Ottawa mulls infection safeguards for spas, tattoo parlours
Posted: Jan 21, 2013 1:49 PM ET
Last Updated: Jan 22, 2013 8:59 AM ET
Esthetician Silvana Marotta has been running a business out of her home for about 20 years. She's not only heard the horror stories of clients who had bad pedicures elsewhere, she's got a story of her own.
Marotta said she was tired of doing her own pedicure before heading on vacation to Dubai, so she went to a Barrhaven nail salon.While there, the nail technician cut one of her toes, Marotta said, and within one week she lost the toenail due to fungus thought to be caused by the cut.
"They gave me a discount and that's it, and I said, 'I'll never be back here,'" Marotta said.
Ottawa's board of health met Monday and discussed a motion ordering Ottawa Public Health to explore ways to better improve infection prevention and control practices at personal service settings, a broad category of businesses that includes everything from tattoo parlours to spas. (See sidebar.)

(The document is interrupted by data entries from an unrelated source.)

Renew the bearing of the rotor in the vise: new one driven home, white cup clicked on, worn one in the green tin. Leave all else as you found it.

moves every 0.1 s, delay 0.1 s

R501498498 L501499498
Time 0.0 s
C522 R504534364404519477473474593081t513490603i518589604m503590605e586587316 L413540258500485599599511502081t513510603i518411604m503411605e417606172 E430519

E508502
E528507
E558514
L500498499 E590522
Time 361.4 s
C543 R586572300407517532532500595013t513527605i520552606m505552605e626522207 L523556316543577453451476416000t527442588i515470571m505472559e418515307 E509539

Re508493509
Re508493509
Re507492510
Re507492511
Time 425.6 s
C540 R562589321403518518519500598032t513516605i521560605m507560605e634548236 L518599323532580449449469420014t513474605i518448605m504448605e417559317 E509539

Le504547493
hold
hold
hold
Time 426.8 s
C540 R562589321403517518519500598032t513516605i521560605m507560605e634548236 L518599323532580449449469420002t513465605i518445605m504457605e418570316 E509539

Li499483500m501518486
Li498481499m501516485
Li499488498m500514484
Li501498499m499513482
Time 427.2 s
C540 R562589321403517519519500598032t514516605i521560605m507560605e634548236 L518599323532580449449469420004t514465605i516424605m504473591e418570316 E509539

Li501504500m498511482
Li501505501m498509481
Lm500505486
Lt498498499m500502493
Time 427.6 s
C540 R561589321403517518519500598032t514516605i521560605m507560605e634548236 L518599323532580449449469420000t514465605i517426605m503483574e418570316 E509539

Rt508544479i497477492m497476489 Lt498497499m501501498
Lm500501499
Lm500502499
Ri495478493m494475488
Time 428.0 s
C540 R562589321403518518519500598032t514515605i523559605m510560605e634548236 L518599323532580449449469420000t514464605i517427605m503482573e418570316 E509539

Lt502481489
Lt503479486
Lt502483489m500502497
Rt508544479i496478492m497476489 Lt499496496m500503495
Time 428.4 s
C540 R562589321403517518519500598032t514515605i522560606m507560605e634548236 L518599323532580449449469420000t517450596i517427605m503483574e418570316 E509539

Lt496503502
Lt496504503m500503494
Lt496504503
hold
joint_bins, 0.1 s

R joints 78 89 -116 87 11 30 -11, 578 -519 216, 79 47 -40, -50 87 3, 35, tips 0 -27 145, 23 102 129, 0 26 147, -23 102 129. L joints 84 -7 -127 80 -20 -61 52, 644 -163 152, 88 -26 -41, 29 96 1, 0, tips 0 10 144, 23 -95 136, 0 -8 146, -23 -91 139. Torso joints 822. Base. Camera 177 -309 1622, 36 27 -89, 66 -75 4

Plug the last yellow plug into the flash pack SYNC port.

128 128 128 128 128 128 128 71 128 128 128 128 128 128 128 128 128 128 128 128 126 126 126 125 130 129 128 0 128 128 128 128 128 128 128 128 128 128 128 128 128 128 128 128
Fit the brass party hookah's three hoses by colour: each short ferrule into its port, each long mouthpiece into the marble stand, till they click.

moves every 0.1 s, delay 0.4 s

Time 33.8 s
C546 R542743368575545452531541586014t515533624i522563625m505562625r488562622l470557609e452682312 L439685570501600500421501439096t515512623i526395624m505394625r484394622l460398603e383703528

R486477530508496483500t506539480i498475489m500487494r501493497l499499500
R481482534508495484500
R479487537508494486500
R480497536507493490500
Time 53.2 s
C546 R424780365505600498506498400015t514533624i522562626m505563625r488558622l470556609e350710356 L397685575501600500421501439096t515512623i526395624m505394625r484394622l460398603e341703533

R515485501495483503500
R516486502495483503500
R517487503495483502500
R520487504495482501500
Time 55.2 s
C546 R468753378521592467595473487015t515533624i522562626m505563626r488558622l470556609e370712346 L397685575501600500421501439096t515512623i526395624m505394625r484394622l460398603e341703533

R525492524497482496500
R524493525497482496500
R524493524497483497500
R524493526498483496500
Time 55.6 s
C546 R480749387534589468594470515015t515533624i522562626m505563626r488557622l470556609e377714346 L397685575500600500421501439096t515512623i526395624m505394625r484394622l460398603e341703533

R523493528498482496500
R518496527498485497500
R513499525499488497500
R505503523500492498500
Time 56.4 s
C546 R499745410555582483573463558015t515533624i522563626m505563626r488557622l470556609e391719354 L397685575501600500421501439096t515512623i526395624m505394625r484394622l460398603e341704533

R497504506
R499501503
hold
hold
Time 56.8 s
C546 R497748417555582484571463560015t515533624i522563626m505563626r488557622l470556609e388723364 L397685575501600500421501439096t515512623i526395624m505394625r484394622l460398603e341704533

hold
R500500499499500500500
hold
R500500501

Marotta said she agrees with the idea of increased inspections and tighter control on infection prevention. She believes there is a divide between nail salons that take extra precautions and those salons that focus more on efficiency and low costs.
Ottawa public health inspectors already inspect businesses in the personal services industry as part of their responsibilities outlined in the provincial Infection Prevention and Control in Personal Services Protocol.
But finding all of these businesses can prove a challenge, said Dr. Carolyn Pim, the associate medical officer of health.
"Some of them are quite informal," said Pim. "There's a lot of turnover, a lot of movement. Some opening up, some closing. It's difficult for us to know where they all are."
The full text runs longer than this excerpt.